Halkın siyaset adına kutsal değerleri, etnik kökenleri, inançları, hatta güvenlik görevlilerini bile kullananları anlayıp gereğini yaptığını gördük, utandık. Ama halkımızın çalışanları, örnek belediyecilik yapanları, özüne ve sözüne güvenilecek kişileri desteklendiğini görüp mutlu olduk, bizlere verilen desteğe çok sevindik; bu sevinci özlemişiz.

Bundan her siyasi partinin çok iyi dersler çıkarmasınıülke siyaseti açısından bekliyoruz. Doğruluktan dürüstlükten bahseden iktidarın seçim bittikten sonra eski huylarından vazgeçmediğini, hileye saptığını,aynı durumda olan illerden kendisinin itirazının kabul edilirken muhalefetin iktidarının reddedildiğini gördük! Van’da yaşanan olayın utancı da boyunlarında kalacaktır.
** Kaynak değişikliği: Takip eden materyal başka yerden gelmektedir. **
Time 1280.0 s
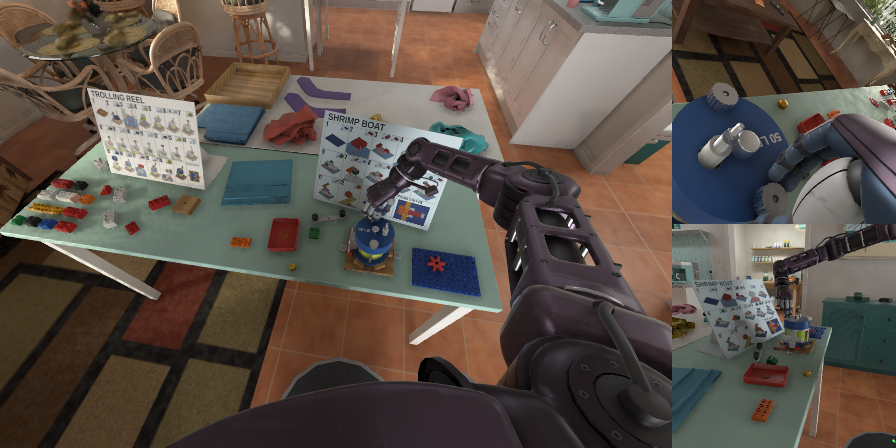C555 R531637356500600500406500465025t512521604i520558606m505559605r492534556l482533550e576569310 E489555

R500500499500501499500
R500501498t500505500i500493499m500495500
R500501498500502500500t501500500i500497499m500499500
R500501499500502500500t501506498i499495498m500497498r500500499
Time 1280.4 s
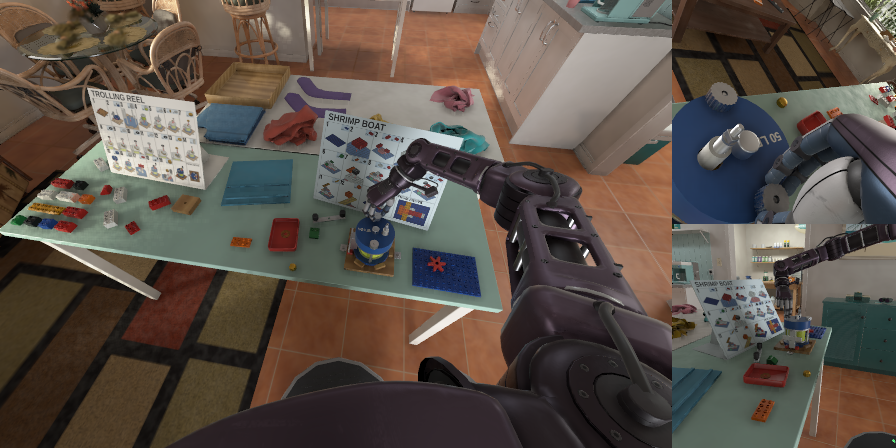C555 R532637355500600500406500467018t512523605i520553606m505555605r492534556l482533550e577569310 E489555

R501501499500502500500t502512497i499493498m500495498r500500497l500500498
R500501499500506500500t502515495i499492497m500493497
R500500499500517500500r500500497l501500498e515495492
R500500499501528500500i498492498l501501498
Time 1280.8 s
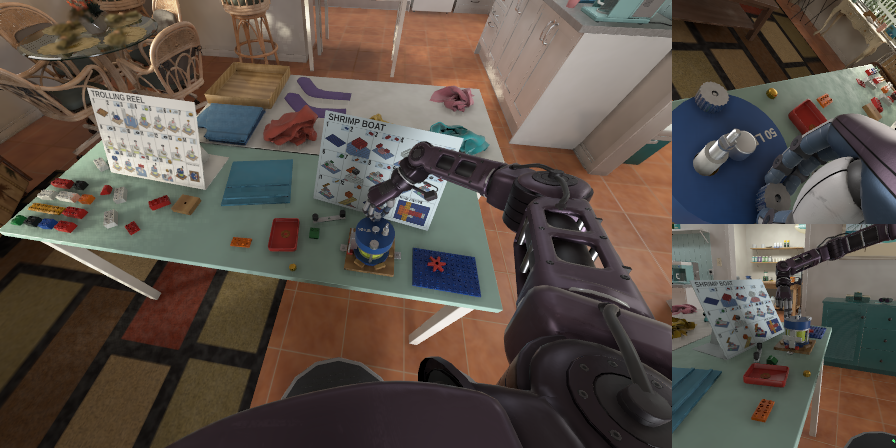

Muhalefet partilerinden bazılarının hayallerinde ülkeye sığmazken şimdi sadece tabelalarına sığacağını gösteren halkımıza minnet duyuyorum!Kimi liderlerin, 1999’da erken seçim çağrısı ile, ideolojisini bile yok sayarak desteğini her kritik dönemde sürdürerek AKP’ye iktidar yolunu nasıl açtığını, kimlerin adına ve ne uğruna yaptığını gördüğümüz bir partiden sonra; CB seçimlerinde kazanabilme şansı çok yüksekken, yaptığı anlamsız çıkışları bugüne kadar sürdürerek; aynı birincisi gibi birisinin de bir dava adamlığı değil, bir görev adamlığı yaptığını daha net gördük.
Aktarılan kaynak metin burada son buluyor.